The dark area, nicknamed the “Tongue of the Ocean,” is part of the Great Bahama submarine canyon. Credit: Earth Science and Remote Sensing Unit, NASA Johnson Space Center

How Do Submarine and Terrestrial Canyons Compare?

Insights from a new study could spark discoveries about Martian landscapes and also help researchers get to the bottom of canyon formation here on Earth.

Because Earth’s land and submarine canyons look similar, researchers have traditionally surmised that they formed through similar processes. Evaluating that assumption has proven difficult, however, due largely to lack of data. “Scientists have more high-resolution imagery of the surface of Mars than of Earth’s ocean floor,” according to one recent statement.

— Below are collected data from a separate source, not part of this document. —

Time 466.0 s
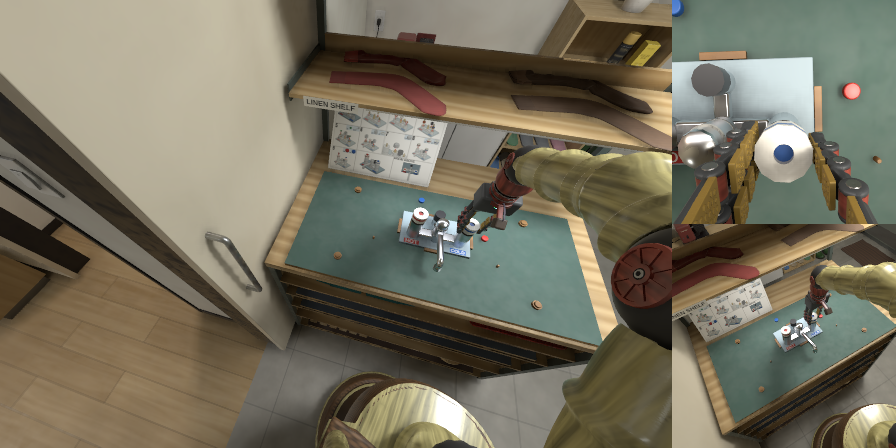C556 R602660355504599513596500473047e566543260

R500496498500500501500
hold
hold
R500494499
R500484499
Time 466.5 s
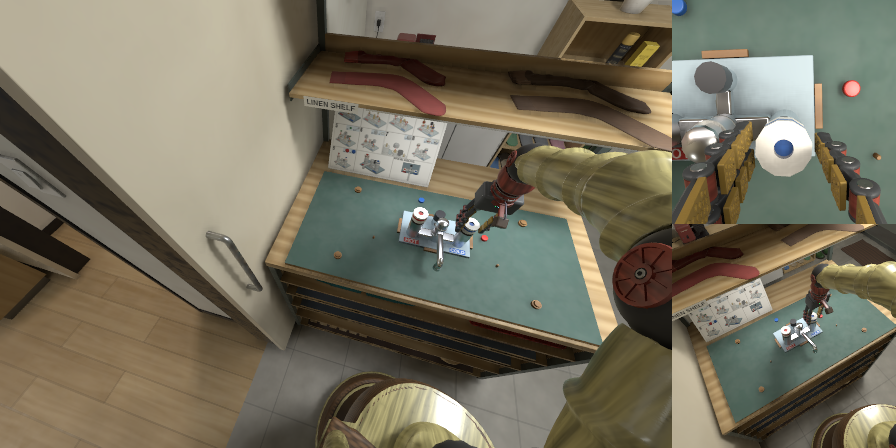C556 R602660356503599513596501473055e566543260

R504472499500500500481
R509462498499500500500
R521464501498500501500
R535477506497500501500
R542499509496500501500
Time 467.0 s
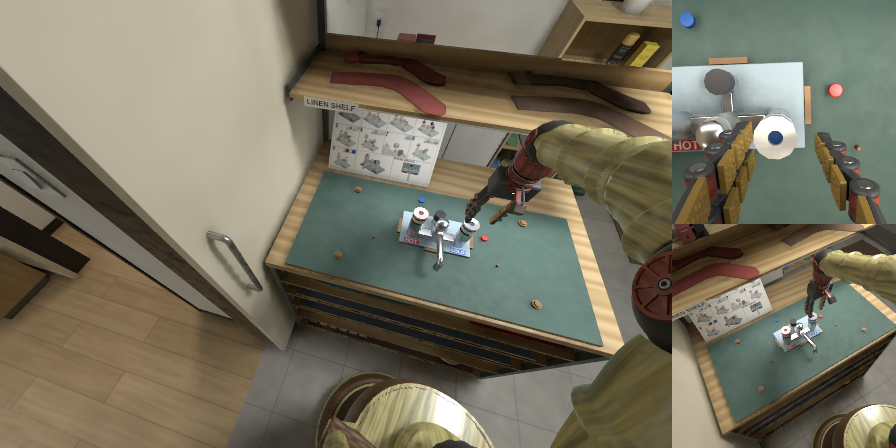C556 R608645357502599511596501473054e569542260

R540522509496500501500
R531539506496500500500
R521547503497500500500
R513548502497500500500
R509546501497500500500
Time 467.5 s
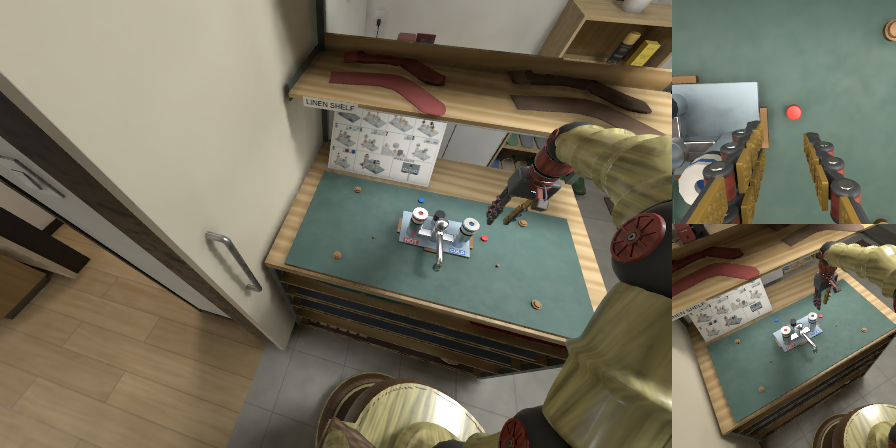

Stephen Dobbs, a Ph.D. candidate in geological sciences at Stanford University, explained the shortage of high-resolution imagery and data for submarine canyons. While orbiting satellites can readily collect high-resolution topographic data of Mars, similar satellites can collect bathymetric data for Earth’s oceans on only about a kilometer scale of resolution. Laborious and expensive processes requiring the use of ships and autonomous underwater vehicles must often be used to image the seafloor, he added.

As detailed in a new study published in Geology, Dobbs and his collaborators used open-source multibeam sonar data, along with topographic data, to compare land and underwater canyons. The study came out of a student-run seminar directed by George Hilley, a tectonic geomorphologist, and Tim McHargue, a deepwater sedimentologist and marine geologist, both also at Stanford.